Алексей пожал плечами.
— Не знаю, что и сказать, — ответил он весьма дипломатично. — Но вот что говорит на сей счет Монтень: «Женщины нисколько не виноваты в том, что порою отказываются подчиняться правилам поведения, установленным для них обществом, — ведь эти правила сочинили мужчины, и притом безо всякого участия женщин».
— «Мы берем на хранение чужие мысли и знания, только и всего. Нужно, однако, сделать их собственными», — задумчиво проговорила Ирина. — Как видите, я тоже читала Монтеня. Когда мой батюшка и покойный брат его Гаврила Иваныч были еще отроками, у них был учитель словесности, который очень любил Монтеня. Он и подарил своим воспитанникам по книжке «Опытов». У нас дома точно такой же том стоял. И корешок точно так же оторван… оттого что книжные шкапы набиты были плотным-плотно, с трудом можно книжку из ряда вынуть. Так странно… хоть вся моя жизнь при Монтене прошла, я его не слишком-то часто вспоминала. А сейчас один афоризмус за другим на ум идут да идут!

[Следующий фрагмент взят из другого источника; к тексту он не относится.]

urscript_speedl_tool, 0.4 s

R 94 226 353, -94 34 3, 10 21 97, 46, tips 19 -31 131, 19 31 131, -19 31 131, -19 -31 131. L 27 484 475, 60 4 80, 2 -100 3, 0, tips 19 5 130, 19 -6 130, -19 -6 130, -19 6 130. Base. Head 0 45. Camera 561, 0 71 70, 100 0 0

— Что же идет вам на ум, Ирина Михайловна? — вежливо поинтересовался Алексей.
— Да вот хотя бы это… «Подобно тому как наше рождение принесло для нас рождение всего окружающего, так и смерть наша будет смертью всего окружающего».
— Батюшки, что ж так мрачно-то! — усмехнулся Алексей.
«Это типичный субъективный идеализм!» — чуть не ляпнула Лидия, но вовремя остановилась. Главное — не умничать.
— Да, вы правы, но отчего-то именно мрачные, но мудрые выражения Монтеня и приходят мне нынче на память, — кивнула Ирина. — Вот еще одно, ежели угодно: «Смерть одного есть начало жизни другого».
Фоминична оторвалась наконец от шитья, пристально поглядела на Ирину, покачала головой, вынула палец из медного наперстка и перекрестилась.
— Да, — кивнула Ирина. — И это — истина. А вот еще, извольте послушать: «Деревья — и те как будто издают стоны, когда им наносят увечья».